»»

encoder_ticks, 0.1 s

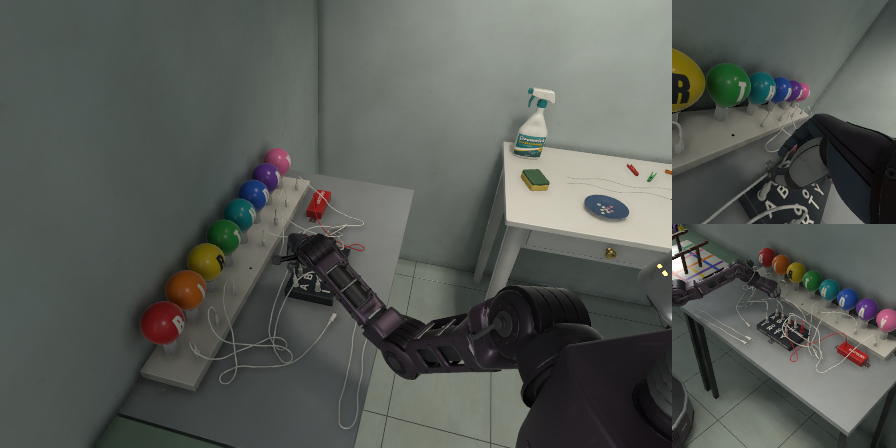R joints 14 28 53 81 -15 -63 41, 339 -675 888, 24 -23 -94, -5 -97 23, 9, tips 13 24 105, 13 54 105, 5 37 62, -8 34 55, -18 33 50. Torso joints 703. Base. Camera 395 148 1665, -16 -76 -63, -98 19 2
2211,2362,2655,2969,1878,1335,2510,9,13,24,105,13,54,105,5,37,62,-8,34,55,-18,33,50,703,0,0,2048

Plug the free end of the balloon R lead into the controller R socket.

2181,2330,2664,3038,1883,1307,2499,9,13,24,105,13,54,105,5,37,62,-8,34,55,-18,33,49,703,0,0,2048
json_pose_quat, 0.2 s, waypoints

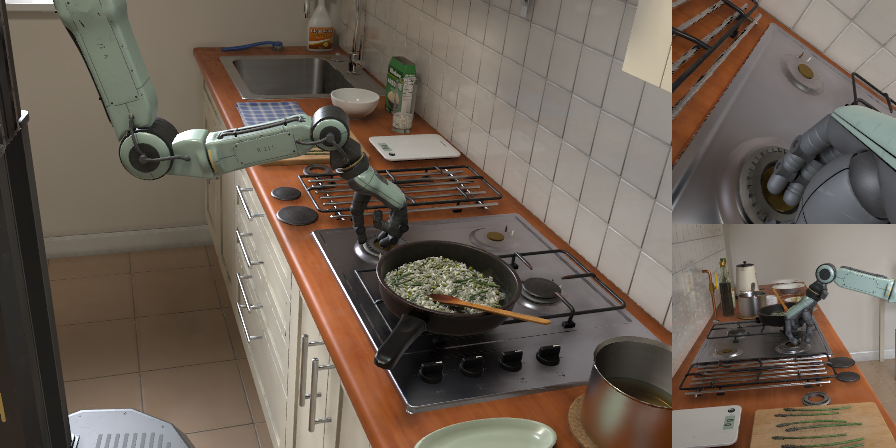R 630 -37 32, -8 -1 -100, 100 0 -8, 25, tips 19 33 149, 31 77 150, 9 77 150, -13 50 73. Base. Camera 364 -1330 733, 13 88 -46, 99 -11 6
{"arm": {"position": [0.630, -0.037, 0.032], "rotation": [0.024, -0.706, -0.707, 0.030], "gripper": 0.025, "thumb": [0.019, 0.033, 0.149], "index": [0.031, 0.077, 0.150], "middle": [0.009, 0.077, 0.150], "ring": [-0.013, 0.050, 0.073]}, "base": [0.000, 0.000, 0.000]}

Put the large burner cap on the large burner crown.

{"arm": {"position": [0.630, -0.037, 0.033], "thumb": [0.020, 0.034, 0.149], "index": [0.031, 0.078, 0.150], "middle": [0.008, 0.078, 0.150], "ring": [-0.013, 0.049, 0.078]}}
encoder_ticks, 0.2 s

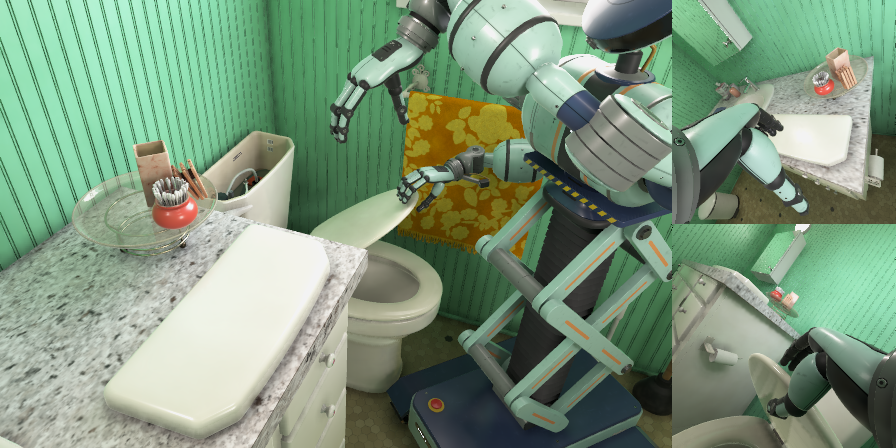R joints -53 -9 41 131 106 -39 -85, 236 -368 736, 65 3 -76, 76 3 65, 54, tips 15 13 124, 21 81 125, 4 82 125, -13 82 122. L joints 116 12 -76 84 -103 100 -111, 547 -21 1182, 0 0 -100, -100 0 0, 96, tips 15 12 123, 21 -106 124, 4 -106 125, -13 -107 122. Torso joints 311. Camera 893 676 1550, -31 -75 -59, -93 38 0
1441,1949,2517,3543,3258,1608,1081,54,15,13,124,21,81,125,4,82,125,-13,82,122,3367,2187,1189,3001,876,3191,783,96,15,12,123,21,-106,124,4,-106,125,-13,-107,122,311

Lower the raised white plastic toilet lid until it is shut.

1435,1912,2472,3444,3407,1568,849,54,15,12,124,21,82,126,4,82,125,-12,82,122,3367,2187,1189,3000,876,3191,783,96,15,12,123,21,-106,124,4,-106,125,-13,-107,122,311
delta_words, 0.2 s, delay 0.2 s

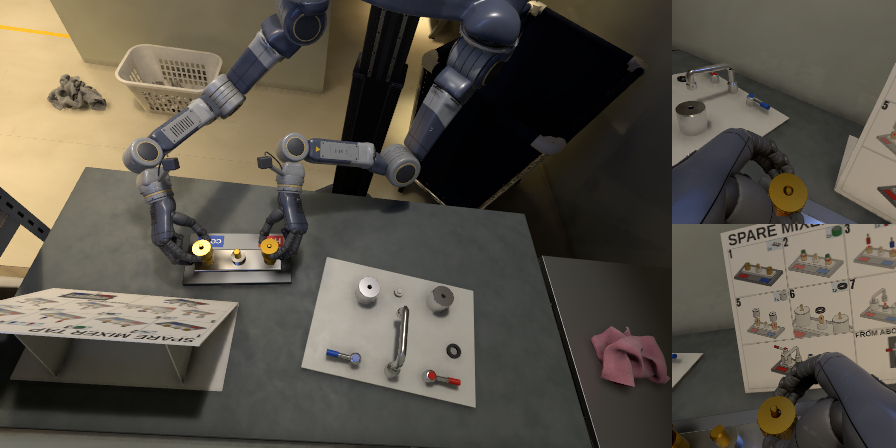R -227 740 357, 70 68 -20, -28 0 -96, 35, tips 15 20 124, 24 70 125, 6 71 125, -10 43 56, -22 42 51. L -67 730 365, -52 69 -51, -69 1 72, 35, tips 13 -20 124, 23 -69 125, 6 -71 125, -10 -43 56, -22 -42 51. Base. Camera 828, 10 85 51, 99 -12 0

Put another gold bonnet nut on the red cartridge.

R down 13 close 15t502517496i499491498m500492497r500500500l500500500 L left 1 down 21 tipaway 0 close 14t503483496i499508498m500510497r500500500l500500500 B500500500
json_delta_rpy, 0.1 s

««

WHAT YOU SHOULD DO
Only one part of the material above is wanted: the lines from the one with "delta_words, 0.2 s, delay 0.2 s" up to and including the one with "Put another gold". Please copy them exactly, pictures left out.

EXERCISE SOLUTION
delta_words, 0.2 s, delay 0.2 s

R -227 740 357, 70 68 -20, -28 0 -96, 35, tips 15 20 124, 24 70 125, 6 71 125, -10 43 56, -22 42 51. L -67 730 365, -52 69 -51, -69 1 72, 35, tips 13 -20 124, 23 -69 125, 6 -71 125, -10 -43 56, -22 -42 51. Base. Camera 828, 10 85 51, 99 -12 0

Put another gold bonnet nut on the red cartridge.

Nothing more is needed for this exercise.